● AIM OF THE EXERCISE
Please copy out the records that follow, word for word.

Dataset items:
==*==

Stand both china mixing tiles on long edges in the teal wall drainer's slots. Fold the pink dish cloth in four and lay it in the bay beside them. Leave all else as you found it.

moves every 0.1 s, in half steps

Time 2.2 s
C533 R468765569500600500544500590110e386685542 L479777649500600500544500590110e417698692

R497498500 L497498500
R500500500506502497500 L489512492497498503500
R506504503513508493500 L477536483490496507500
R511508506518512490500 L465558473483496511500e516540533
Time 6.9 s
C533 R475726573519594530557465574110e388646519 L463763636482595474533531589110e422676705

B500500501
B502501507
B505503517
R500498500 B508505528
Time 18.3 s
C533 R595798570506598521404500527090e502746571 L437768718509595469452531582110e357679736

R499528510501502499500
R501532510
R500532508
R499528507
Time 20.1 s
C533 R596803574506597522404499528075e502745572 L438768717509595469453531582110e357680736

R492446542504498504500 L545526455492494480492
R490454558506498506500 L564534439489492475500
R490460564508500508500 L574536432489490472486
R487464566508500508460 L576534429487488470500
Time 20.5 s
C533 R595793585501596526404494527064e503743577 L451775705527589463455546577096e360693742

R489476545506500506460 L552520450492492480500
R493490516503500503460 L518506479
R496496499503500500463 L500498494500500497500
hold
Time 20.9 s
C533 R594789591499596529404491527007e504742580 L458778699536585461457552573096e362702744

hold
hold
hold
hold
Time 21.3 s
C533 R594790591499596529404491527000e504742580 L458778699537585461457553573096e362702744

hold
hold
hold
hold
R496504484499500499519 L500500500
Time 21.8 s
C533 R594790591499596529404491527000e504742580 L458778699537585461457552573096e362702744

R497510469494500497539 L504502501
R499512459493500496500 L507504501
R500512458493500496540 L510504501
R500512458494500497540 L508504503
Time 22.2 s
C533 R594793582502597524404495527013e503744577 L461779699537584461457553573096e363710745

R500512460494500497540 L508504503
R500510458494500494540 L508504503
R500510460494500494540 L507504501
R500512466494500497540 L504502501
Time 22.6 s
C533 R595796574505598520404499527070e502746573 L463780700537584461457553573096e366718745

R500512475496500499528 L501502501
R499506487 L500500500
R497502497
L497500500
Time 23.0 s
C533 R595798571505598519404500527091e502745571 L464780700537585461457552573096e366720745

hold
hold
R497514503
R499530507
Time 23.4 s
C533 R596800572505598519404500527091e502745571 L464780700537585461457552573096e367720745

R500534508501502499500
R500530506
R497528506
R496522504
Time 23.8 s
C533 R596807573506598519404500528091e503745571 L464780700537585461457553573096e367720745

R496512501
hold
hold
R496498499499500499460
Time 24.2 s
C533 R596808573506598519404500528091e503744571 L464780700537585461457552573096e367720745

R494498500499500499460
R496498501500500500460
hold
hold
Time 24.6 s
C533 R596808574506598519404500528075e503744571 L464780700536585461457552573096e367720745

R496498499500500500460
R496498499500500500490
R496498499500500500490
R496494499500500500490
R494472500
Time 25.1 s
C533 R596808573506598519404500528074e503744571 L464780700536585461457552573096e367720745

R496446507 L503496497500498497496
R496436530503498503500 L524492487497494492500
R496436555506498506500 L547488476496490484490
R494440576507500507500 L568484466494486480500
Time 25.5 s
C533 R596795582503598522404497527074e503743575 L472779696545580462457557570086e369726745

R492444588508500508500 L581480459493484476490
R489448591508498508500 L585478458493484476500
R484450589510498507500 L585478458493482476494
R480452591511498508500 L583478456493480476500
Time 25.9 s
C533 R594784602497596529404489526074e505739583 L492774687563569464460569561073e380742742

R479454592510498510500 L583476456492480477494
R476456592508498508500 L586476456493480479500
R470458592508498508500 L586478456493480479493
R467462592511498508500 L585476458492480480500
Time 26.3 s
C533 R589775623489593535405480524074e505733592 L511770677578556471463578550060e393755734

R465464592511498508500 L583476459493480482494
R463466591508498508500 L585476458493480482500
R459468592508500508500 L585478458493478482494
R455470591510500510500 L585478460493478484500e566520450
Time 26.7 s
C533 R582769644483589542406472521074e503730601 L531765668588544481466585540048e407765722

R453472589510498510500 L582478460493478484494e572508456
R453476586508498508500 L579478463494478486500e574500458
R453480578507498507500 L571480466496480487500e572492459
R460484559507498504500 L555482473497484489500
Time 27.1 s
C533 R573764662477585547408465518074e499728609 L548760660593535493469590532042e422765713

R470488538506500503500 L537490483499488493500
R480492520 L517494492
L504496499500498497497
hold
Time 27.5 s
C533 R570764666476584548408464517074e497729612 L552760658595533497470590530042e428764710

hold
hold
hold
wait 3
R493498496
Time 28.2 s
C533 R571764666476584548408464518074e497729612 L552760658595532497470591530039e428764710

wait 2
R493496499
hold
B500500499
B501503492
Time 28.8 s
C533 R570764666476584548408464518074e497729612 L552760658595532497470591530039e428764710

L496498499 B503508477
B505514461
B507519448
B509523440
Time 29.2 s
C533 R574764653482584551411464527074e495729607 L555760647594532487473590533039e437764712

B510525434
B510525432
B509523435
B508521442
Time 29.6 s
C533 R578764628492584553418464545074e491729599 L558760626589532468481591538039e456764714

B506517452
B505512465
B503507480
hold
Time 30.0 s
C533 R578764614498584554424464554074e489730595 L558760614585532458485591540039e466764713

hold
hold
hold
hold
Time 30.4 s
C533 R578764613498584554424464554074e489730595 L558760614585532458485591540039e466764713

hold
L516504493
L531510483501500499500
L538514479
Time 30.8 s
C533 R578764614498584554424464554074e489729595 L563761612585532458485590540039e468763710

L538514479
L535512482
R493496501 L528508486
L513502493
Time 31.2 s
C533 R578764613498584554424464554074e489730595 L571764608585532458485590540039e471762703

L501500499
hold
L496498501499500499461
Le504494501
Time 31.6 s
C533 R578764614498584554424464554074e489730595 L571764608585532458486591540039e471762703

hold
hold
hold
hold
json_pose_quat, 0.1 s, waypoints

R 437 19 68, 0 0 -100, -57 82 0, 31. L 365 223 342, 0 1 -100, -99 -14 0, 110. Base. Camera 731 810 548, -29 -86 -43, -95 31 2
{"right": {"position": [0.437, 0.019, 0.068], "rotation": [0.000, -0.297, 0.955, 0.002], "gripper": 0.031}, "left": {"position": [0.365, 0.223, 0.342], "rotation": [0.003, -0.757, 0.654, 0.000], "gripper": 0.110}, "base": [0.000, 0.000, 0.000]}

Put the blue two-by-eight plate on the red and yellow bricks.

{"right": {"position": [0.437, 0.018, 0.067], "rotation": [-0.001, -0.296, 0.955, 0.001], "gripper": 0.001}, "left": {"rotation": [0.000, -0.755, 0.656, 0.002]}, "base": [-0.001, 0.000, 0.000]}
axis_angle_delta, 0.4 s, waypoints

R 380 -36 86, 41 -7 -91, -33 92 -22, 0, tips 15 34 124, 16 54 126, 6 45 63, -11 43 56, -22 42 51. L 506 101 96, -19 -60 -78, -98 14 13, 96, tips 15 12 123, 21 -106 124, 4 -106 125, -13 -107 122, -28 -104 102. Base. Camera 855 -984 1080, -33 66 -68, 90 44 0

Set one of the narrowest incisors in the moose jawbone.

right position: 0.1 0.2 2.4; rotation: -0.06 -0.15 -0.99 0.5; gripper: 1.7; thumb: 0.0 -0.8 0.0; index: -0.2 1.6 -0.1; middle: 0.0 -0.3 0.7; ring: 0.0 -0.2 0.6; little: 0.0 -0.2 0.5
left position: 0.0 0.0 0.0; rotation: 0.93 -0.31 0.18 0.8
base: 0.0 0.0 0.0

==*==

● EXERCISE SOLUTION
Stand both china mixing tiles on long edges in the teal wall drainer's slots. Fold the pink dish cloth in four and lay it in the bay beside them. Leave all else as you found it.

moves every 0.1 s, in half steps

Time 2.2 s
C533 R468765569500600500544500590110e386685542 L479777649500600500544500590110e417698692

R497498500 L497498500
R500500500506502497500 L489512492497498503500
R506504503513508493500 L477536483490496507500
R511508506518512490500 L465558473483496511500e516540533
Time 6.9 s
C533 R475726573519594530557465574110e388646519 L463763636482595474533531589110e422676705

B500500501
B502501507
B505503517
R500498500 B508505528
Time 18.3 s
C533 R595798570506598521404500527090e502746571 L437768718509595469452531582110e357679736

R499528510501502499500
R501532510
R500532508
R499528507
Time 20.1 s
C533 R596803574506597522404499528075e502745572 L438768717509595469453531582110e357680736

R492446542504498504500 L545526455492494480492
R490454558506498506500 L564534439489492475500
R490460564508500508500 L574536432489490472486
R487464566508500508460 L576534429487488470500
Time 20.5 s
C533 R595793585501596526404494527064e503743577 L451775705527589463455546577096e360693742

R489476545506500506460 L552520450492492480500
R493490516503500503460 L518506479
R496496499503500500463 L500498494500500497500
hold
Time 20.9 s
C533 R594789591499596529404491527007e504742580 L458778699536585461457552573096e362702744

hold
hold
hold
hold
Time 21.3 s
C533 R594790591499596529404491527000e504742580 L458778699537585461457553573096e362702744

hold
hold
hold
hold
R496504484499500499519 L500500500
Time 21.8 s
C533 R594790591499596529404491527000e504742580 L458778699537585461457552573096e362702744

R497510469494500497539 L504502501
R499512459493500496500 L507504501
R500512458493500496540 L510504501
R500512458494500497540 L508504503
Time 22.2 s
C533 R594793582502597524404495527013e503744577 L461779699537584461457553573096e363710745

R500512460494500497540 L508504503
R500510458494500494540 L508504503
R500510460494500494540 L507504501
R500512466494500497540 L504502501
Time 22.6 s
C533 R595796574505598520404499527070e502746573 L463780700537584461457553573096e366718745

R500512475496500499528 L501502501
R499506487 L500500500
R497502497
L497500500
Time 23.0 s
C533 R595798571505598519404500527091e502745571 L464780700537585461457552573096e366720745

hold
hold
R497514503
R499530507
Time 23.4 s
C533 R596800572505598519404500527091e502745571 L464780700537585461457552573096e367720745

R500534508501502499500
R500530506
R497528506
R496522504
Time 23.8 s
C533 R596807573506598519404500528091e503745571 L464780700537585461457553573096e367720745

R496512501
hold
hold
R496498499499500499460
Time 24.2 s
C533 R596808573506598519404500528091e503744571 L464780700537585461457552573096e367720745

R494498500499500499460
R496498501500500500460
hold
hold
Time 24.6 s
C533 R596808574506598519404500528075e503744571 L464780700536585461457552573096e367720745

R496498499500500500460
R496498499500500500490
R496498499500500500490
R496494499500500500490
R494472500
Time 25.1 s
C533 R596808573506598519404500528074e503744571 L464780700536585461457552573096e367720745

R496446507 L503496497500498497496
R496436530503498503500 L524492487497494492500
R496436555506498506500 L547488476496490484490
R494440576507500507500 L568484466494486480500
Time 25.5 s
C533 R596795582503598522404497527074e503743575 L472779696545580462457557570086e369726745

R492444588508500508500 L581480459493484476490
R489448591508498508500 L585478458493484476500
R484450589510498507500 L585478458493482476494
R480452591511498508500 L583478456493480476500
Time 25.9 s
C533 R594784602497596529404489526074e505739583 L492774687563569464460569561073e380742742

R479454592510498510500 L583476456492480477494
R476456592508498508500 L586476456493480479500
R470458592508498508500 L586478456493480479493
R467462592511498508500 L585476458492480480500
Time 26.3 s
C533 R589775623489593535405480524074e505733592 L511770677578556471463578550060e393755734

R465464592511498508500 L583476459493480482494
R463466591508498508500 L585476458493480482500
R459468592508500508500 L585478458493478482494
R455470591510500510500 L585478460493478484500e566520450
Time 26.7 s
C533 R582769644483589542406472521074e503730601 L531765668588544481466585540048e407765722

R453472589510498510500 L582478460493478484494e572508456
R453476586508498508500 L579478463494478486500e574500458
R453480578507498507500 L571480466496480487500e572492459
R460484559507498504500 L555482473497484489500
Time 27.1 s
C533 R573764662477585547408465518074e499728609 L548760660593535493469590532042e422765713

R470488538506500503500 L537490483499488493500
R480492520 L517494492
L504496499500498497497
hold
Time 27.5 s
C533 R570764666476584548408464517074e497729612 L552760658595533497470590530042e428764710

hold
hold
hold
wait 3
R493498496
Time 28.2 s
C533 R571764666476584548408464518074e497729612 L552760658595532497470591530039e428764710

wait 2
R493496499
hold
B500500499
B501503492
Time 28.8 s
C533 R570764666476584548408464518074e497729612 L552760658595532497470591530039e428764710

L496498499 B503508477
B505514461
B507519448
B509523440
Time 29.2 s
C533 R574764653482584551411464527074e495729607 L555760647594532487473590533039e437764712

B510525434
B510525432
B509523435
B508521442
Time 29.6 s
C533 R578764628492584553418464545074e491729599 L558760626589532468481591538039e456764714

B506517452
B505512465
B503507480
hold
Time 30.0 s
C533 R578764614498584554424464554074e489730595 L558760614585532458485591540039e466764713

hold
hold
hold
hold
Time 30.4 s
C533 R578764613498584554424464554074e489730595 L558760614585532458485591540039e466764713

hold
L516504493
L531510483501500499500
L538514479
Time 30.8 s
C533 R578764614498584554424464554074e489729595 L563761612585532458485590540039e468763710

L538514479
L535512482
R493496501 L528508486
L513502493
Time 31.2 s
C533 R578764613498584554424464554074e489730595 L571764608585532458485590540039e471762703

L501500499
hold
L496498501499500499461
Le504494501
Time 31.6 s
C533 R578764614498584554424464554074e489730595 L571764608585532458486591540039e471762703

hold
hold
hold
hold
json_pose_quat, 0.1 s, waypoints

R 437 19 68, 0 0 -100, -57 82 0, 31. L 365 223 342, 0 1 -100, -99 -14 0, 110. Base. Camera 731 810 548, -29 -86 -43, -95 31 2
{"right": {"position": [0.437, 0.019, 0.068], "rotation": [0.000, -0.297, 0.955, 0.002], "gripper": 0.031}, "left": {"position": [0.365, 0.223, 0.342], "rotation": [0.003, -0.757, 0.654, 0.000], "gripper": 0.110}, "base": [0.000, 0.000, 0.000]}

Put the blue two-by-eight plate on the red and yellow bricks.

{"right": {"position": [0.437, 0.018, 0.067], "rotation": [-0.001, -0.296, 0.955, 0.001], "gripper": 0.001}, "left": {"rotation": [0.000, -0.755, 0.656, 0.002]}, "base": [-0.001, 0.000, 0.000]}
axis_angle_delta, 0.4 s, waypoints

R 380 -36 86, 41 -7 -91, -33 92 -22, 0, tips 15 34 124, 16 54 126, 6 45 63, -11 43 56, -22 42 51. L 506 101 96, -19 -60 -78, -98 14 13, 96, tips 15 12 123, 21 -106 124, 4 -106 125, -13 -107 122, -28 -104 102. Base. Camera 855 -984 1080, -33 66 -68, 90 44 0

Set one of the narrowest incisors in the moose jawbone.

right position: 0.1 0.2 2.4; rotation: -0.06 -0.15 -0.99 0.5; gripper: 1.7; thumb: 0.0 -0.8 0.0; index: -0.2 1.6 -0.1; middle: 0.0 -0.3 0.7; ring: 0.0 -0.2 0.6; little: 0.0 -0.2 0.5
left position: 0.0 0.0 0.0; rotation: 0.93 -0.31 0.18 0.8
base: 0.0 0.0 0.0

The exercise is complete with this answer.